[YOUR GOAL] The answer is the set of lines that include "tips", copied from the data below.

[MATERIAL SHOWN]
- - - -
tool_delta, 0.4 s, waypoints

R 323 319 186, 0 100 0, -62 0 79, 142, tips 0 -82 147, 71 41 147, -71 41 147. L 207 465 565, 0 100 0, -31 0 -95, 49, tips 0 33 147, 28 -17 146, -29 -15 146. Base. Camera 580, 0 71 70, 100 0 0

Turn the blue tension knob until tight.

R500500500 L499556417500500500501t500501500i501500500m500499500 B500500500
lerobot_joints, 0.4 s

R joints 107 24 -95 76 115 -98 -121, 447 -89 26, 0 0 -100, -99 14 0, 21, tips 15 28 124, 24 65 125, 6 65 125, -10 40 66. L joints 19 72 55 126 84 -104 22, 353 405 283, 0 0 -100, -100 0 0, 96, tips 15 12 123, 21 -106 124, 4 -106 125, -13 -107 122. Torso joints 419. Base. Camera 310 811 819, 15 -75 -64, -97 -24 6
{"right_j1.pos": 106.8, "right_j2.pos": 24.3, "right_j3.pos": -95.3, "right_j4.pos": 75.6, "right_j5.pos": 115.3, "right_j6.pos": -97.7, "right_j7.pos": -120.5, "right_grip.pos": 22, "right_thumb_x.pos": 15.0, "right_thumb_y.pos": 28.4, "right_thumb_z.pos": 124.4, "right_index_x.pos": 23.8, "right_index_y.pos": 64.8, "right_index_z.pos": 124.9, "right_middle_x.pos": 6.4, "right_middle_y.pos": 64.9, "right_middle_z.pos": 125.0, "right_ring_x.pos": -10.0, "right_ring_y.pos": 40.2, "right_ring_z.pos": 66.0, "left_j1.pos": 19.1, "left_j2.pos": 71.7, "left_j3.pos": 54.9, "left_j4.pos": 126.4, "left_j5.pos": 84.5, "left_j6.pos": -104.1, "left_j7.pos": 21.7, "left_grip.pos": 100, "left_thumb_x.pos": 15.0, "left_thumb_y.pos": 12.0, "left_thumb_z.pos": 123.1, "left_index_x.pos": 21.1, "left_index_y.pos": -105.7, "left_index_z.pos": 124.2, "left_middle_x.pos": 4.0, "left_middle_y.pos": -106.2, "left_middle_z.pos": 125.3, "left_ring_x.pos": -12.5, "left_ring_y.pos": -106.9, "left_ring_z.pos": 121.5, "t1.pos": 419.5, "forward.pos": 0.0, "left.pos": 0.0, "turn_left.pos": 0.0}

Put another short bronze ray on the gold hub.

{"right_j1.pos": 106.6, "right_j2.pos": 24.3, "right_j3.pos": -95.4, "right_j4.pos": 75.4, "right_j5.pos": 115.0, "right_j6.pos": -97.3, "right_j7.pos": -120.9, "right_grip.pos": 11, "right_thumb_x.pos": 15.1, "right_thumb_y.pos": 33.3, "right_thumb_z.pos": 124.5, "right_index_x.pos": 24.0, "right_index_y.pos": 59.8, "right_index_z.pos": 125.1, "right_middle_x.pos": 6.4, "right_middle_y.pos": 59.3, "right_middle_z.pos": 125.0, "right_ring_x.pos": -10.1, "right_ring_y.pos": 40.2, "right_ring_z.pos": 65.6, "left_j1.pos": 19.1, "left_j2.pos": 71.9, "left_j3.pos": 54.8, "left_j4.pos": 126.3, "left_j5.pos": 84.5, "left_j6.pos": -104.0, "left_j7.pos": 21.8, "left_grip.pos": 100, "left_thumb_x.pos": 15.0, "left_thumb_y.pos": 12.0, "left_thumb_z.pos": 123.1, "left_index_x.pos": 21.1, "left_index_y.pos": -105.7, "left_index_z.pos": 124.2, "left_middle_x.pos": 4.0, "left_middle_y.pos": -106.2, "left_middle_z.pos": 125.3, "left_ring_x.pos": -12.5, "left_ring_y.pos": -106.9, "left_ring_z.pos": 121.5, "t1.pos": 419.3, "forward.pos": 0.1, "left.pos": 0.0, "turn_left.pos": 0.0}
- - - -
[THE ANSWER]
R 323 319 186, 0 100 0, -62 0 79, 142, tips 0 -82 147, 71 41 147, -71 41 147. L 207 465 565, 0 100 0, -31 0 -95, 49, tips 0 33 147, 28 -17 146, -29 -15 146. Base. Camera 580, 0 71 70, 100 0 0
R joints 107 24 -95 76 115 -98 -121, 447 -89 26, 0 0 -100, -99 14 0, 21, tips 15 28 124, 24 65 125, 6 65 125, -10 40 66. L joints 19 72 55 126 84 -104 22, 353 405 283, 0 0 -100, -100 0 0, 96, tips 15 12 123, 21 -106 124, 4 -106 125, -13 -107 122. Torso joints 419. Base. Camera 310 811 819, 15 -75 -64, -97 -24 6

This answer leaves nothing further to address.